Molasses-based sugar supplements are excellent energy and carbohydrate sources to enhance rumen fermentation and milk components. In times of high price of rumen bypass fatty acid products, it is economical to feed additional QLF to partially replace bypass fats. Due to the recent supply shortage of palmitic fatty acid (C16:0) products, multiple large herds in Midwest increased QLF feeding rate from 4 to 7 lbs/d as-fed to partially replace fat energy. To their surprise, they saw additional milk fat responses while reducing feed costs.
Here are some key points of feeding molasses-based products to replace rumen bypass fat:
Feeding supplemental fatty acids to gain milk fat is not always profitable.
Many farms feed rumen-bypass fatty acids to boost fat production, but not every farm knows if they are profitable by doing so. By feeding a palmitic fatty acid (C16:0) product, cows will usually respond with higher milk fat, but the transfer efficiency of palmitic fatty acid from feed to milk fat is generally around 20% (Lock et al. 2013; J Dairy Sci. 96:6650-6659)
Let’s do a calculation here:
Based on a transfer efficiency of 20%, feeding 1 lb of palmitic fatty acid will result in 0.2 lbs of additional milk fat. If we assume the milk fat price is $2.5/lb, 0.2 lbs of milk fat would be worth $0.5. So if 1 lb of palmitic fatty acid also costs $0.5 (and that would be the breakeven cost), per ton of palmitic acid would cost $1000. So the breakeven price of the palmitic acid product is $1000 if milk fat is at $2.5/lb. Similarly, the breakeven price would be $1200 if milk fat is at $3/lb. In most cases, prices of rumen-bypass fats are above the breakeven price. If farms feed these products solely to boost milk fat, it is oftentimes not a profitable strategy.

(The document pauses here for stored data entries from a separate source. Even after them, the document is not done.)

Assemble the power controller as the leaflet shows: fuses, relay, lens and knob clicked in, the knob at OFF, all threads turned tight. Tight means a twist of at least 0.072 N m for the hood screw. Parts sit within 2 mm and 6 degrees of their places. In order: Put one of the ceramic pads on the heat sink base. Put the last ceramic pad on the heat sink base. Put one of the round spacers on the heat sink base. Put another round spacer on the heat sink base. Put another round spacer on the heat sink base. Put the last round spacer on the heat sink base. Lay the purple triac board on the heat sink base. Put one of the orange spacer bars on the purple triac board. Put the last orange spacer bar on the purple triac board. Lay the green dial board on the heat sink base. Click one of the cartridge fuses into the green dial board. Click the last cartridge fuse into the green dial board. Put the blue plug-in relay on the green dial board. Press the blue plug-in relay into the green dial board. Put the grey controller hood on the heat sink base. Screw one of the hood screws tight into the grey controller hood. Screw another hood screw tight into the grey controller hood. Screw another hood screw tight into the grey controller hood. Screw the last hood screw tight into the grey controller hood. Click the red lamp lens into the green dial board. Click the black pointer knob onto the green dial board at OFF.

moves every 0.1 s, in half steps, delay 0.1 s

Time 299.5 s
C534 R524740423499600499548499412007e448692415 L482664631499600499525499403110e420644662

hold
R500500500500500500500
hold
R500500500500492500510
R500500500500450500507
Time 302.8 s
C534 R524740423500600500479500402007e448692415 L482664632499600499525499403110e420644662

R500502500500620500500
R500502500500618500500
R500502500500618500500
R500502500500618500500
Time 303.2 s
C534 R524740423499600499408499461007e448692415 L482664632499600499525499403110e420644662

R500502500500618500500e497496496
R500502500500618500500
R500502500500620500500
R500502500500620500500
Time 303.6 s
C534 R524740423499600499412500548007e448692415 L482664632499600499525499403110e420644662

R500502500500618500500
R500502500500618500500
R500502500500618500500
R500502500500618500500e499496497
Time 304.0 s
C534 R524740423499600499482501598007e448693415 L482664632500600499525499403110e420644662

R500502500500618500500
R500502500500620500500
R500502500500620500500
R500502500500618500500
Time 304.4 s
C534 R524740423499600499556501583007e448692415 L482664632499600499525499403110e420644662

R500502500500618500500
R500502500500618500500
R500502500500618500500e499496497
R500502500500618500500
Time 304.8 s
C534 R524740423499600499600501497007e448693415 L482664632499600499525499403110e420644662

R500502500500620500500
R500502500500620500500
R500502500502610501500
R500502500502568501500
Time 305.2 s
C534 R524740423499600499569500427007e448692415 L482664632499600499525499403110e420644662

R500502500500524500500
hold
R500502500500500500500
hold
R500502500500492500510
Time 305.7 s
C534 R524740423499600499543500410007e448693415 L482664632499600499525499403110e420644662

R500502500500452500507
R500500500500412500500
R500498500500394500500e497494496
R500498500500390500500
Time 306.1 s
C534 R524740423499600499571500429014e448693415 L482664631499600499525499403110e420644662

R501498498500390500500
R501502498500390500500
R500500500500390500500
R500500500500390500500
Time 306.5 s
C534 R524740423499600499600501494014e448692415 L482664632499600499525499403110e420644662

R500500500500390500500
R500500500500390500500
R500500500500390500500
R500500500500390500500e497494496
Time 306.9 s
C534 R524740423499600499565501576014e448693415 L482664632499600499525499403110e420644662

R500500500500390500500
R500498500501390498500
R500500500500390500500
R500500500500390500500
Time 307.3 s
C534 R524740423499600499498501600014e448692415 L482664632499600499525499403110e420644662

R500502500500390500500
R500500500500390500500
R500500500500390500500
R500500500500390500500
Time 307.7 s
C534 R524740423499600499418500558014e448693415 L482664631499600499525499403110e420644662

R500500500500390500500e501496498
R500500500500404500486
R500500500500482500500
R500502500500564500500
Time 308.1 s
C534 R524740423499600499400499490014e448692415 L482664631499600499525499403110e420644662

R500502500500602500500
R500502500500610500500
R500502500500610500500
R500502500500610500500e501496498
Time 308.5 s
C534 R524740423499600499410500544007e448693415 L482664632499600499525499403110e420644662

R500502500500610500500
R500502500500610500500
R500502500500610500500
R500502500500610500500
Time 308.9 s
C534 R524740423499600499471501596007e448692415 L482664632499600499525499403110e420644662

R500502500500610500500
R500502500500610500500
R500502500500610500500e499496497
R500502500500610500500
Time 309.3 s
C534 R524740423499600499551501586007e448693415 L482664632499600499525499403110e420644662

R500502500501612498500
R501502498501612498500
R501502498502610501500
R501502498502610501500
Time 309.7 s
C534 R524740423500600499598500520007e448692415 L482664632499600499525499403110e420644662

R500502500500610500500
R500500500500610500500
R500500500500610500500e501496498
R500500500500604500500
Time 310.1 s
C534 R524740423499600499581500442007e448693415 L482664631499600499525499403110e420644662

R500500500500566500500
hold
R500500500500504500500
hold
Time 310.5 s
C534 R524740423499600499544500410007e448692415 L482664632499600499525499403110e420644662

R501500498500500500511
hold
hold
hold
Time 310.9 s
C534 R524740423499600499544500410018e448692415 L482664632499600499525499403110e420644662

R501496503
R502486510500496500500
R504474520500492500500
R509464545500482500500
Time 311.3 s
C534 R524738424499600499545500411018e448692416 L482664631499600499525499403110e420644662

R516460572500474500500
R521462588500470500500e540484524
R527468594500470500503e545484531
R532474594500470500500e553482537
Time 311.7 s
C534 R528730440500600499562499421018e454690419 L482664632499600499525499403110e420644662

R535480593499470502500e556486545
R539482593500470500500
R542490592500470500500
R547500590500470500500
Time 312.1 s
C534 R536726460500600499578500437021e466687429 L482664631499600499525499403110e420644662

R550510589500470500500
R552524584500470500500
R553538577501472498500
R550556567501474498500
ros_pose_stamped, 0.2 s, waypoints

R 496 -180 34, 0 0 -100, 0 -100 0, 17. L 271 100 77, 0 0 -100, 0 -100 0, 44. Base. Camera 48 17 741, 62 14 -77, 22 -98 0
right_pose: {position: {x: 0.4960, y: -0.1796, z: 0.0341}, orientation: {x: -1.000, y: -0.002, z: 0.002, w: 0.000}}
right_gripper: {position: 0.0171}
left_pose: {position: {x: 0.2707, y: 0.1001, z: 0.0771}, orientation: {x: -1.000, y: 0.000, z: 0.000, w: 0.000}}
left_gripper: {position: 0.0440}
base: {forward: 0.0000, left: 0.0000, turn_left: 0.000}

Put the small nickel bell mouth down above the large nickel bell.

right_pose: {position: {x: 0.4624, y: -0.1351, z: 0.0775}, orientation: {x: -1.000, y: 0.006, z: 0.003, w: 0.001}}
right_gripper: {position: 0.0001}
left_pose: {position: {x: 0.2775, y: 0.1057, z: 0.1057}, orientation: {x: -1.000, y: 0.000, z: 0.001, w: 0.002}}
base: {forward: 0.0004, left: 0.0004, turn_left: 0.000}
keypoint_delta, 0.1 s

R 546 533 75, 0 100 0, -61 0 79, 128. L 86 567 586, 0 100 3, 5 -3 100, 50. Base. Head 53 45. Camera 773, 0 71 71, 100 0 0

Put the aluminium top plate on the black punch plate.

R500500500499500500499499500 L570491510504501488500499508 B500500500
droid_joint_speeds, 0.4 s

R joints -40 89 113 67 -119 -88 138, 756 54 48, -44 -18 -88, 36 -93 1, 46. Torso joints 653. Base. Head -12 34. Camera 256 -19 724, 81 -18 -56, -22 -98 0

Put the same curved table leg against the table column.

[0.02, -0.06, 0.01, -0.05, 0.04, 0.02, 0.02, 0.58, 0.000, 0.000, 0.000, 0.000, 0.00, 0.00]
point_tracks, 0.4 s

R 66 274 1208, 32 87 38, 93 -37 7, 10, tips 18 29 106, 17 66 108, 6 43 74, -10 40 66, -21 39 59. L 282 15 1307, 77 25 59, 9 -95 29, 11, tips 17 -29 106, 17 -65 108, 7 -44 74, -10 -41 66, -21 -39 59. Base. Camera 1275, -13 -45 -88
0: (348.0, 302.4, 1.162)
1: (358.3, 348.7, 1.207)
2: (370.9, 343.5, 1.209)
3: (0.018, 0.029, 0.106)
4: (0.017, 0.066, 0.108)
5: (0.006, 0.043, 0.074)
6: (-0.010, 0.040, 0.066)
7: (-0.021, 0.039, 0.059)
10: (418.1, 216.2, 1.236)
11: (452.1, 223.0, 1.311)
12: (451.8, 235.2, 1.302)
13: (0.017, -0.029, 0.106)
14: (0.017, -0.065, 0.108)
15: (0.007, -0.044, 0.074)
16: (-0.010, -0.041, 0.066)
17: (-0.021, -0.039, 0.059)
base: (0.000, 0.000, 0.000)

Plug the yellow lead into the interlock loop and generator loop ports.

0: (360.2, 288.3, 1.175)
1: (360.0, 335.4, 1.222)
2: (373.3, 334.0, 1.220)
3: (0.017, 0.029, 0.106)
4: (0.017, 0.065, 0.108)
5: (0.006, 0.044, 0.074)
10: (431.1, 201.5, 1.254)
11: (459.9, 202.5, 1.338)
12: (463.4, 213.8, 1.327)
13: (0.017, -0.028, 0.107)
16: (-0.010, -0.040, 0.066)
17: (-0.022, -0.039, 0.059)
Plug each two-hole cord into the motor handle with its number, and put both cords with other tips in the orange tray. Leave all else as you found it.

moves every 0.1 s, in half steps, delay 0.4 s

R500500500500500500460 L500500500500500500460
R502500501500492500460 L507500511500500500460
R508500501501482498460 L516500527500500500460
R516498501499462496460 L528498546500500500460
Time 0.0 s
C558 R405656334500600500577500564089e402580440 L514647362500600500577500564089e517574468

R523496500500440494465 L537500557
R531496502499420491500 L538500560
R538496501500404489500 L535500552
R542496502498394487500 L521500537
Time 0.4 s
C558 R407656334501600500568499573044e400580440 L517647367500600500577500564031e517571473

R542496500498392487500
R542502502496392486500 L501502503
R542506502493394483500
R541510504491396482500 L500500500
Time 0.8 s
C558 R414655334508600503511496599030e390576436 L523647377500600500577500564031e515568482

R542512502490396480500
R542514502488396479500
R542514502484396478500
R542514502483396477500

How much rumen bypass fat can be replaced by QLF?
Fat has a higher energy density than carbohydrates. The net energy of lactation of fat is around 3 times of starch or sugars, depending on the digestibility. Generally speaking, feeding 3 lbs as-fed of QLF molasses products can replace 1 lb of rumen bypass fat to achieve a similar level of energy. In many cases, instead of cutting off 100% of bypass fat from the diet, you can use QLF to partially replace fat supplements.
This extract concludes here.